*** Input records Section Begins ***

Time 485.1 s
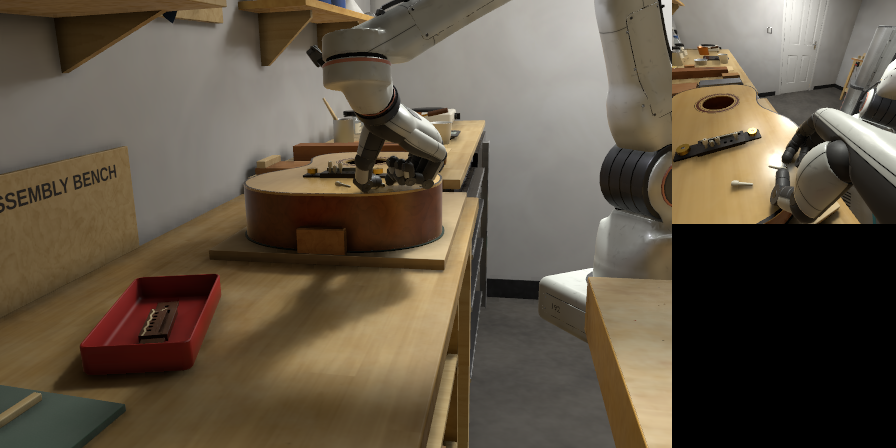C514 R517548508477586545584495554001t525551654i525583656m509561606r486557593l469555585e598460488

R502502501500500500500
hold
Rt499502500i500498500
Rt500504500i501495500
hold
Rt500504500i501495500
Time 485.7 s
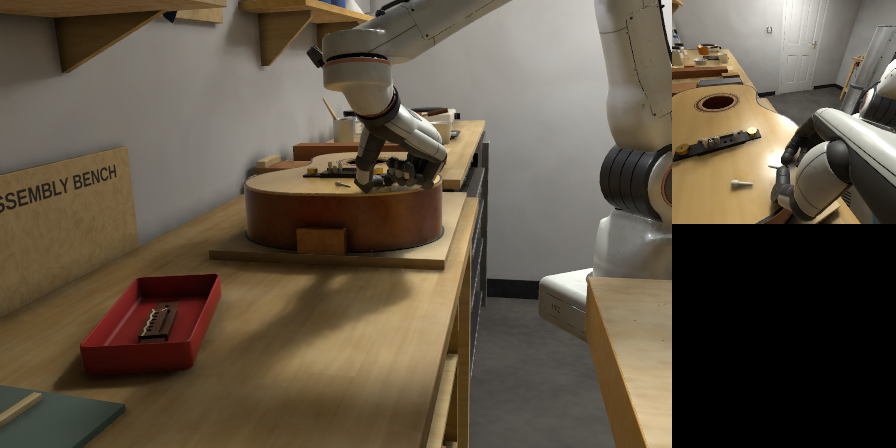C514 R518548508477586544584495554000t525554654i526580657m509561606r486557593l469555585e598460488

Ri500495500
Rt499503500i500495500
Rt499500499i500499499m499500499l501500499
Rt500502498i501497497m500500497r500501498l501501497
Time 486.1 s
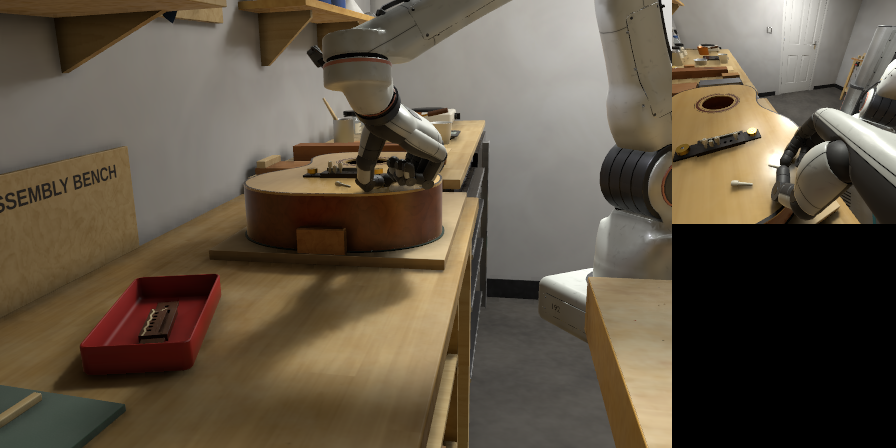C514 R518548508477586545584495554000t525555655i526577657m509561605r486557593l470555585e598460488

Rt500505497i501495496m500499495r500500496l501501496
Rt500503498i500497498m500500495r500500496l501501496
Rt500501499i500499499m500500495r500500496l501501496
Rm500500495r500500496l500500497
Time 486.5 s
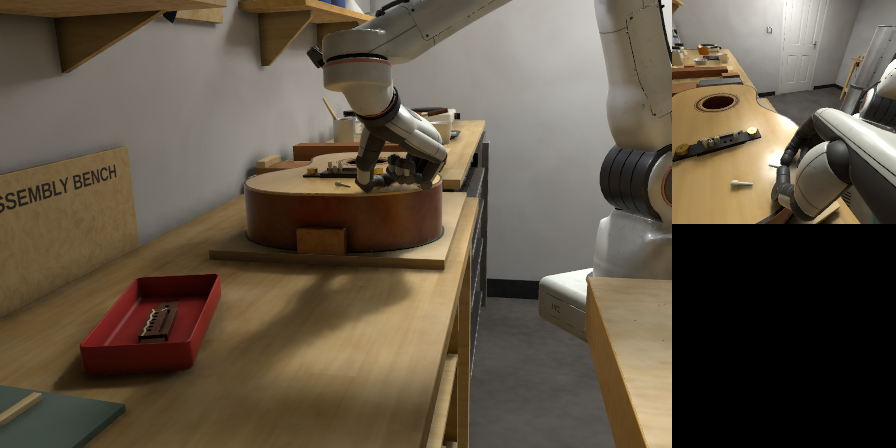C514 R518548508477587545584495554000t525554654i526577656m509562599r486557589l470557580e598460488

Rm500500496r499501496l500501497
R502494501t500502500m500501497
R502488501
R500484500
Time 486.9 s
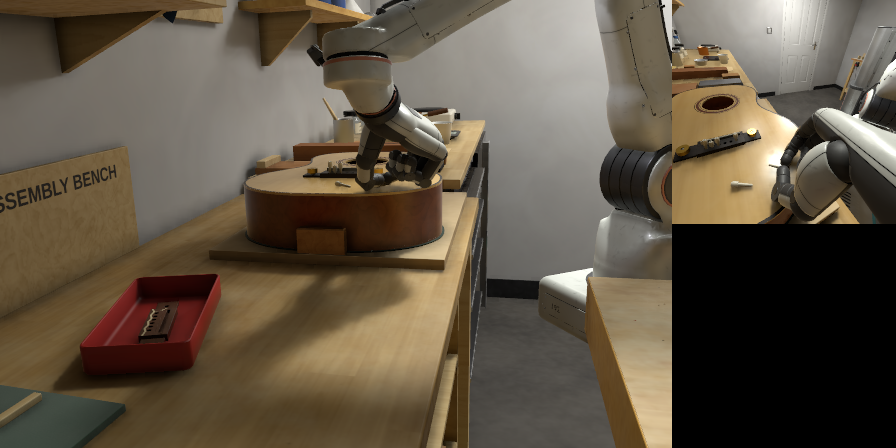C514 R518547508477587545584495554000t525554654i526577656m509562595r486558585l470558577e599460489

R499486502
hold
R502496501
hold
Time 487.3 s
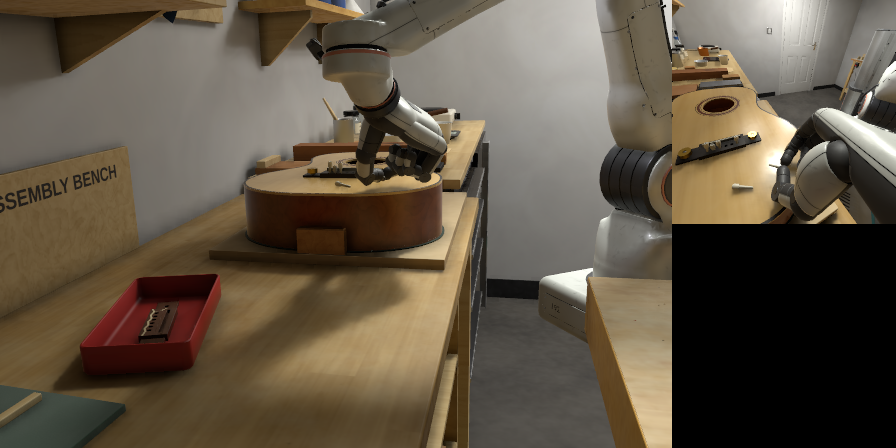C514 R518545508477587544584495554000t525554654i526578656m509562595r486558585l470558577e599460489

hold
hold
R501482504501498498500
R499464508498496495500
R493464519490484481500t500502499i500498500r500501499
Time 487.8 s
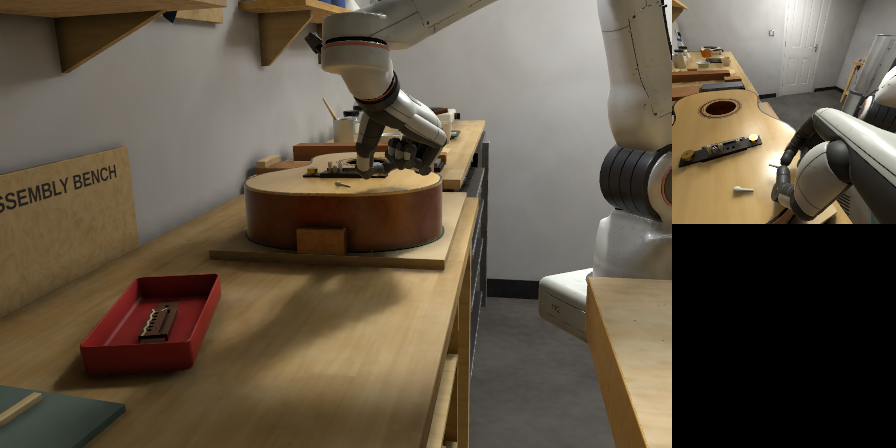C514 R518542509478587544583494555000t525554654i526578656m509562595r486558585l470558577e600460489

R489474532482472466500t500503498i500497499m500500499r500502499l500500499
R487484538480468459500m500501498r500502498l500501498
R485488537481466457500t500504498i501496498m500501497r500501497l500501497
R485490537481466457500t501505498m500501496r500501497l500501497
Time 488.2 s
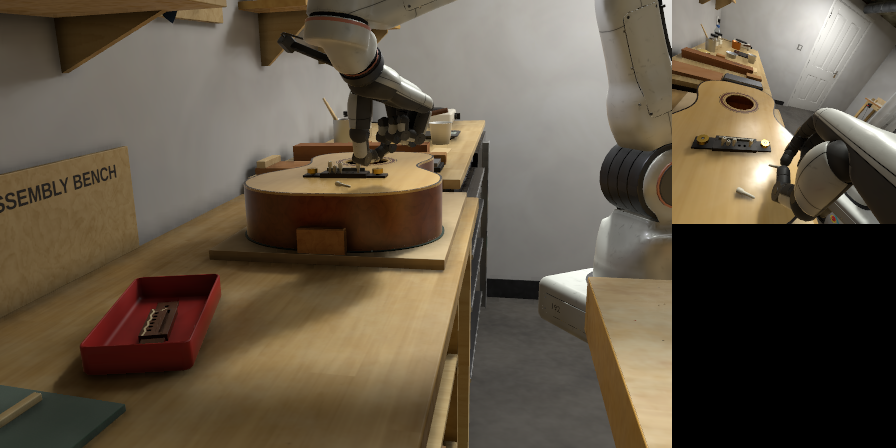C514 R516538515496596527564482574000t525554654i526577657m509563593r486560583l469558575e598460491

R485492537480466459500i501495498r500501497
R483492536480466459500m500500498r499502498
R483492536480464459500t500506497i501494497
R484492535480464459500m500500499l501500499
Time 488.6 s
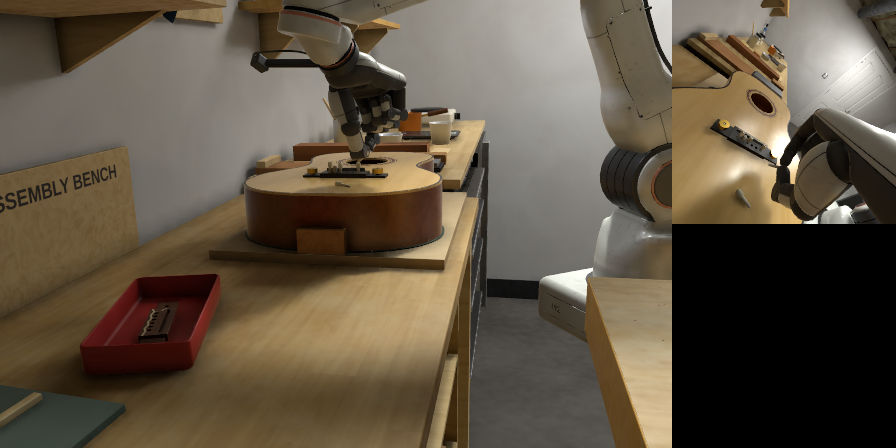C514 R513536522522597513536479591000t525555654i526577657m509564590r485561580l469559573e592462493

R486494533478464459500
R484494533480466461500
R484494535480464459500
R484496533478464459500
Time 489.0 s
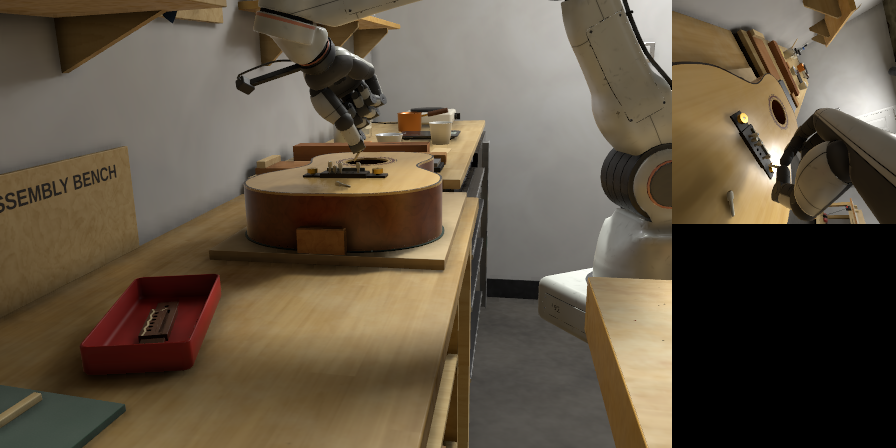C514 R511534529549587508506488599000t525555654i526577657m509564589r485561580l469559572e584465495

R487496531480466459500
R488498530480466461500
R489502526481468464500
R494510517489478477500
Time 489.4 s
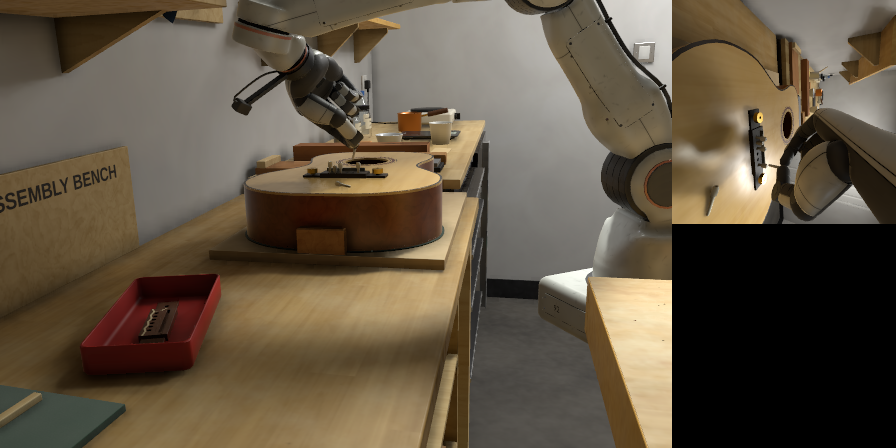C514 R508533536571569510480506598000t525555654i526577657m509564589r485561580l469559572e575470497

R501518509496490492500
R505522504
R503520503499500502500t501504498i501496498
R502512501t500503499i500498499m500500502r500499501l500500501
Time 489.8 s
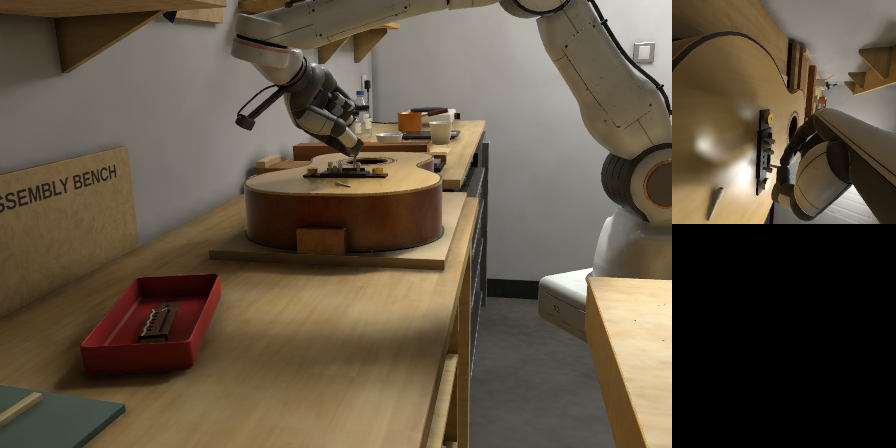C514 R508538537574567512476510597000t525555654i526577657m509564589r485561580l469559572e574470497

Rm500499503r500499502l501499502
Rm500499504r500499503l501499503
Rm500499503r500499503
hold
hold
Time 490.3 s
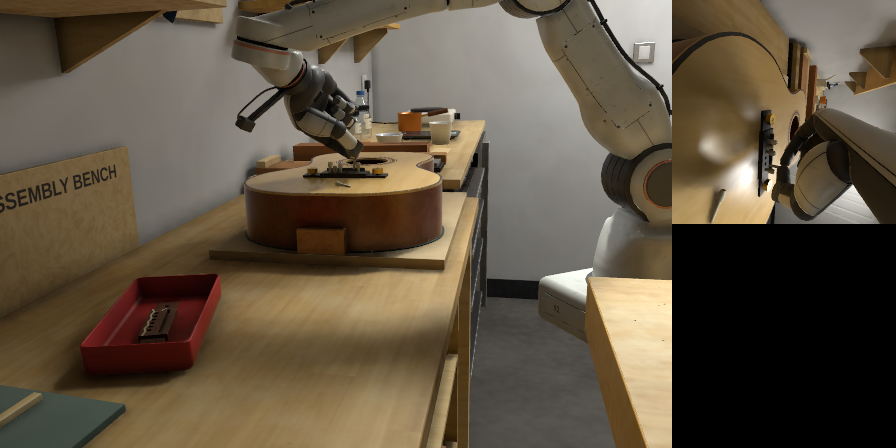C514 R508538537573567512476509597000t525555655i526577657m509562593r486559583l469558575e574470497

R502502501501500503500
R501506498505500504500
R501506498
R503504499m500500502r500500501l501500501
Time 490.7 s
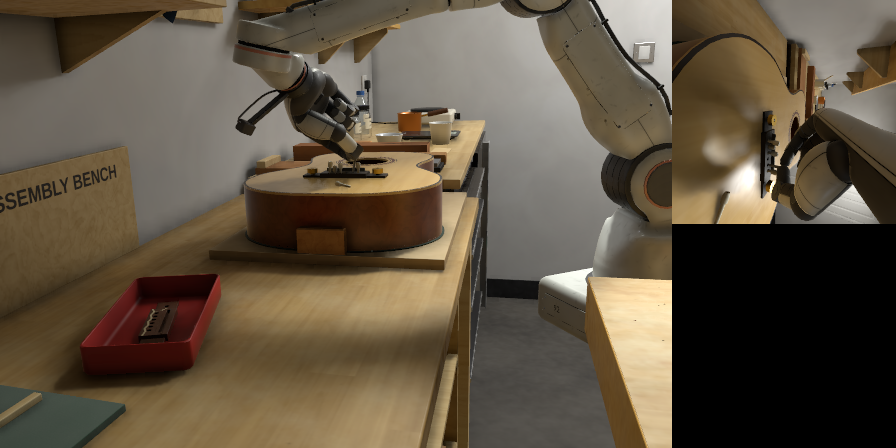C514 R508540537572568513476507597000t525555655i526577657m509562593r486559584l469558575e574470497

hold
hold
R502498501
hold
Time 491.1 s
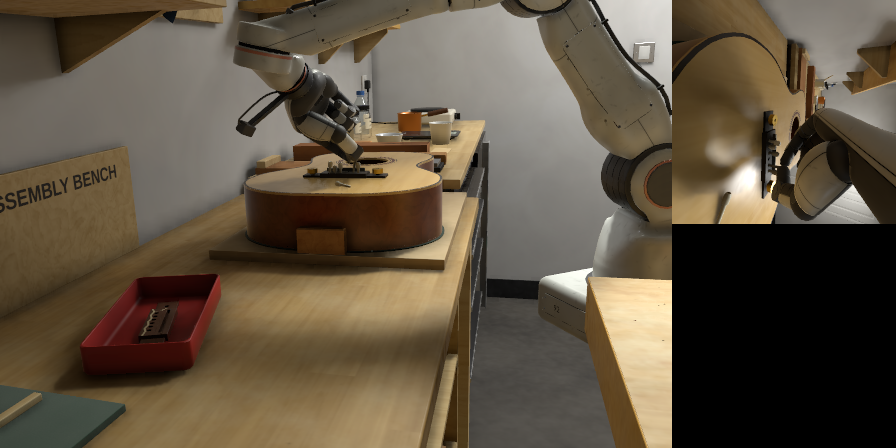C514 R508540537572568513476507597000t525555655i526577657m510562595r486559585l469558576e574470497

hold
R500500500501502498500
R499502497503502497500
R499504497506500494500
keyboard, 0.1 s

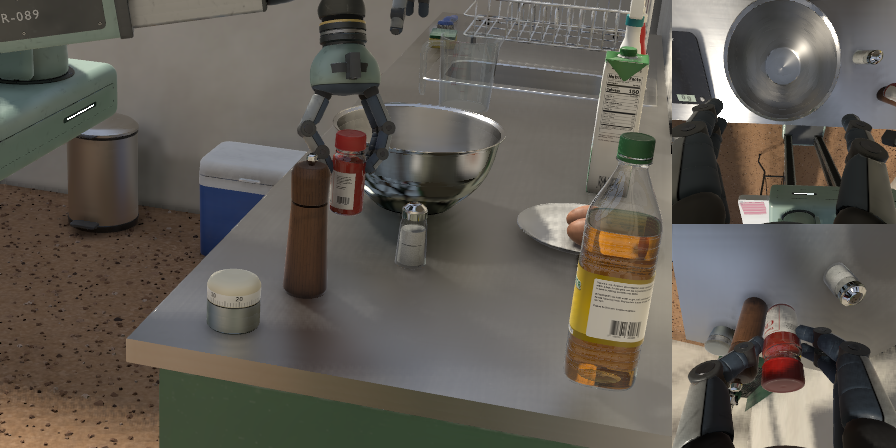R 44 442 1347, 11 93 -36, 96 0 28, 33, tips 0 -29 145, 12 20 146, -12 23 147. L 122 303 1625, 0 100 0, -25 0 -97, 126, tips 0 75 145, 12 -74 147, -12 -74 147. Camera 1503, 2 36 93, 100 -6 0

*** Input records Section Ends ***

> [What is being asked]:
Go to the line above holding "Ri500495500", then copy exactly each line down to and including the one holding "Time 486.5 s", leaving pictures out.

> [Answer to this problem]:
Ri500495500
Rt499503500i500495500
Rt499500499i500499499m499500499l501500499
Rt500502498i501497497m500500497r500501498l501501497
Time 486.1 s
C514 R518548508477586545584495554000t525555655i526577657m509561605r486557593l470555585e598460488

Rt500505497i501495496m500499495r500500496l501501496
Rt500503498i500497498m500500495r500500496l501501496
Rt500501499i500499499m500500495r500500496l501501496
Rm500500495r500500496l500500497
Time 486.5 s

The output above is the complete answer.